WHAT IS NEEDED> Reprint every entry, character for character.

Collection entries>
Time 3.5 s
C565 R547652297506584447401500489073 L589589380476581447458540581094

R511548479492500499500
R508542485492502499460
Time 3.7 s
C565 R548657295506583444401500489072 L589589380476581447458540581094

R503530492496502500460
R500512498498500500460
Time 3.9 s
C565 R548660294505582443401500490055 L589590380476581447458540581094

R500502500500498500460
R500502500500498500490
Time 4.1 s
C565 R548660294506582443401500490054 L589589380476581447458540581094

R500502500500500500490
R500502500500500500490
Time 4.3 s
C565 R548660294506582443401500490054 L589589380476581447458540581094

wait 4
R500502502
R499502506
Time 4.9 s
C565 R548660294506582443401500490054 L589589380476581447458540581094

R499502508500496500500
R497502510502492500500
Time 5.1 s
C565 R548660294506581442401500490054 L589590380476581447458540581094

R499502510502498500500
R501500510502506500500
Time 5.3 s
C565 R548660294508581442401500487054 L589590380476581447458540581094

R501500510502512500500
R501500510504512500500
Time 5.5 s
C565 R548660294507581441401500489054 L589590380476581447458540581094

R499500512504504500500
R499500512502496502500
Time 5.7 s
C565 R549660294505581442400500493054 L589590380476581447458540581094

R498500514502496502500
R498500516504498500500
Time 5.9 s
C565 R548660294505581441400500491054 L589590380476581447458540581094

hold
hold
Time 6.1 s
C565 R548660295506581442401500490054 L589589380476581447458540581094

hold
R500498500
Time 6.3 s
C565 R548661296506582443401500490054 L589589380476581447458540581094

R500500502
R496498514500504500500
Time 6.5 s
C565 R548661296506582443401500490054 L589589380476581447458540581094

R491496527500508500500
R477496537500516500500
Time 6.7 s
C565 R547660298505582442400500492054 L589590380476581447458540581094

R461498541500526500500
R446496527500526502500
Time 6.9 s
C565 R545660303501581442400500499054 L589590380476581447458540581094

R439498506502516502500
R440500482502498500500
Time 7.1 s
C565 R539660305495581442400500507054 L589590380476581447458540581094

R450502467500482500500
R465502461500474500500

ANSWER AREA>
Time 3.5 s
C565 R547652297506584447401500489073 L589589380476581447458540581094

R511548479492500499500
R508542485492502499460
Time 3.7 s
C565 R548657295506583444401500489072 L589589380476581447458540581094

R503530492496502500460
R500512498498500500460
Time 3.9 s
C565 R548660294505582443401500490055 L589590380476581447458540581094

R500502500500498500460
R500502500500498500490
Time 4.1 s
C565 R548660294506582443401500490054 L589589380476581447458540581094

R500502500500500500490
R500502500500500500490
Time 4.3 s
C565 R548660294506582443401500490054 L589589380476581447458540581094

wait 4
R500502502
R499502506
Time 4.9 s
C565 R548660294506582443401500490054 L589589380476581447458540581094

R499502508500496500500
R497502510502492500500
Time 5.1 s
C565 R548660294506581442401500490054 L589590380476581447458540581094

R499502510502498500500
R501500510502506500500
Time 5.3 s
C565 R548660294508581442401500487054 L589590380476581447458540581094

R501500510502512500500
R501500510504512500500
Time 5.5 s
C565 R548660294507581441401500489054 L589590380476581447458540581094

R499500512504504500500
R499500512502496502500
Time 5.7 s
C565 R549660294505581442400500493054 L589590380476581447458540581094

R498500514502496502500
R498500516504498500500
Time 5.9 s
C565 R548660294505581441400500491054 L589590380476581447458540581094

hold
hold
Time 6.1 s
C565 R548660295506581442401500490054 L589589380476581447458540581094

hold
R500498500
Time 6.3 s
C565 R548661296506582443401500490054 L589589380476581447458540581094

R500500502
R496498514500504500500
Time 6.5 s
C565 R548661296506582443401500490054 L589589380476581447458540581094

R491496527500508500500
R477496537500516500500
Time 6.7 s
C565 R547660298505582442400500492054 L589590380476581447458540581094

R461498541500526500500
R446496527500526502500
Time 6.9 s
C565 R545660303501581442400500499054 L589590380476581447458540581094

R439498506502516502500
R440500482502498500500
Time 7.1 s
C565 R539660305495581442400500507054 L589590380476581447458540581094

R450502467500482500500
R465502461500474500500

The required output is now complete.